Variety
It has become almost second nature to me to seek out the atypical buildings in places that I visit – to look for Victorian architecture in Regency Cheltenham, to find Art Deco in Georgian Bath, to keep my eyes open for the unexpected, not just the Shakespearian, in Stratford-upon-Avon. In Coventry, of course, there’s plenty to look at from the post-World War II rebuilding. But the place also has some buildings that survived the Blitz – medieval town gates, Georgian houses, and this, the former Gaumont-Palace, from the golden age of cinema.
It was opened in 1931 and its facade is very much of its time, with its moderne straight lines and a colour scheme combining off-white and eau de nil. Towards the top, there are four capital-like flourishes that bracket what look like stylized palm or lotus leaves with a pair of scrolls. This kind of detail is from the vocabulary of Egypt-influenced ornament that became ultra-fashionable in the late-1920s after the opening of Tutankhamun’s tomb and the craze for all things ancient Egyptian. Cinemas, where glamorous decoration was just the ticket, were prime sites for this sort of adornment.
The Gaumont-Palace began as a cine-variety venue. This would offer a combination of filmic and live entertainment. An evening programme of a main feature film, a second feature or B movie, and perhaps a newsreel, would be complemented by a sequence of live acts – the comedians, singers, magicians and the like that were the mainstays of the 20th-century theatrical grab-bag known as ‘variety’. Audiences would get a long and varied night out in glamorous surroundings, for a couple of shillings a head.

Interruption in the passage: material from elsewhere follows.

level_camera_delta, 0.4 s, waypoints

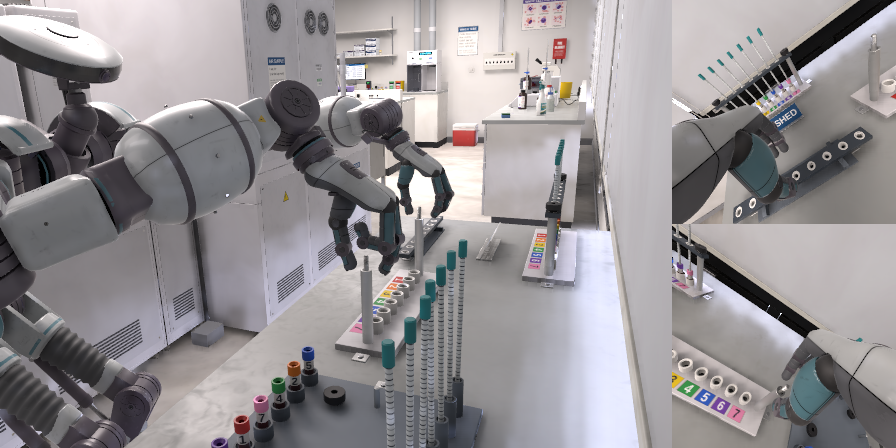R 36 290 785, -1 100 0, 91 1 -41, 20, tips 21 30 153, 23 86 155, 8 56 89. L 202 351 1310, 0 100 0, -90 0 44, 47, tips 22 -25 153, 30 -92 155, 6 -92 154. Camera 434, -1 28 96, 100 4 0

Like so many buildings in Coventry, the cinema was damaged during the massive air-raid of November 1940 and there was more damage in another attack the following year. But the building survived and was repaired, and continued to screen films after the war. With further modifications (including the fitting of multiple screens), it carried on as a cinema until the end of the 1990s, being converted in 2000 for the media and performing arts students of Coventry University. It is now named after that great woman of the theatre, Ellen Terry, who was born in Coventry.